Projektleiter*innen:
Prof. Dr. Elke Bippus, Zürcher Hochschule der Künste, Institut für Theorie
Prof. Dr. Christoph Brunner, Leuphana Universität Lüneburg
Mitarbeiterinnen: Ruth Lang, Nate Wessalowski
Assoziierte Wissenschaftler*in: Iris Julia*n Gütler
Studentische Mitarbeiterin: Lara Holenweger
Veröffentlichungen des Projekts
Zusammenfassung
Das kunstwissenschaftlich-medienphilosophische Projekt rückt die Frage der teilhabenden Kritik ins Zentrum und untersucht diese entlang ihrer sinnlichen, technologischen und politischen Bedingungen, um die Ausdrucksmodalitäten einer solchen Kritik beschreibbar zu machen. Hierdurch werden gleichermaßen materielle, relationale und konstituierende Aspekte in den Fokus gerückt. Praktiken teilhabender Kritik werden als jene konstituierenden Bedingungen befragt, welche die Einteilungen, Grenzziehungen und Rahmungen von Systemen – etwa der Kunst, Soziokultur oder Politik – immanent prägen, differenzieren und konfrontieren prozessieren und herausfordern.
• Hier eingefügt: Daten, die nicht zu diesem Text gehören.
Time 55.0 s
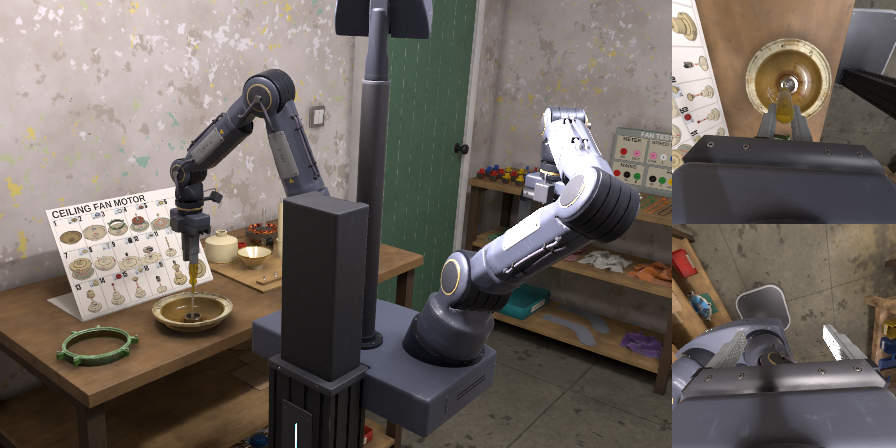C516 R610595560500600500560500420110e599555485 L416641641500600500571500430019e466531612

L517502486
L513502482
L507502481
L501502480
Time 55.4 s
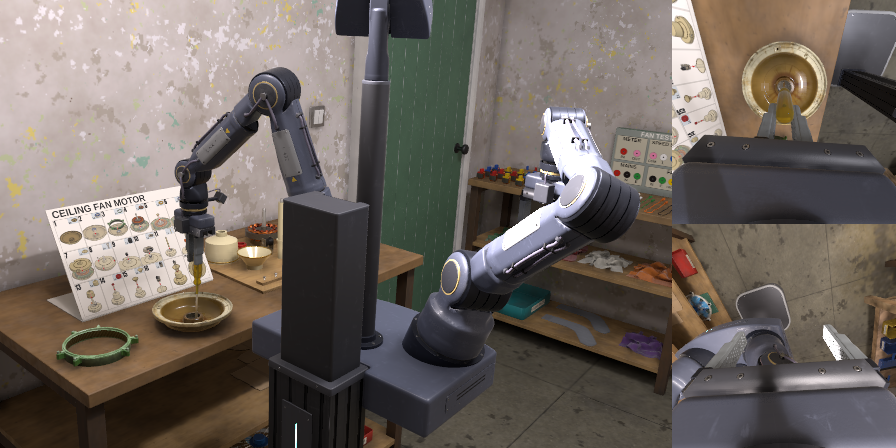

TP 5 schließt an die praxeologische Untersuchung medialer Teilhabeprozesse in künstlerischen und aktivistischen Mikropraktiken der ersten Förderphase an, verschiebt jedoch die bis dahin anthropologisch gefasste Perspektive auf mehr als humane Existenzweisen hin. Die Untersuchung problematisiert und beleuchtet die Qualitäten und Möglichkeiten von Kritik als teilhabende im Horizont posthumaner Auffassungen künstlerisch-medialer und aktivistischer Widerstandspraktiken. In theoretischer Hinsicht wird Judith Butlers Konzeption von Performativität und Subjektivierung entscheidend. Sie dekonstruiert „das voluntaristische Subjekt des Humanismus“ und fragt nach dem Humanen im Posthumanen. In diesem Zusammenhang wird Handlungsmacht nicht an das souveräne Subjekt gebunden, sondern an die Affirmation von Verletzbarkeit als Grundlage emergenter Subjektivierungsweisen mit und durch ihre materiellen, mentalen und medialen Umwelten.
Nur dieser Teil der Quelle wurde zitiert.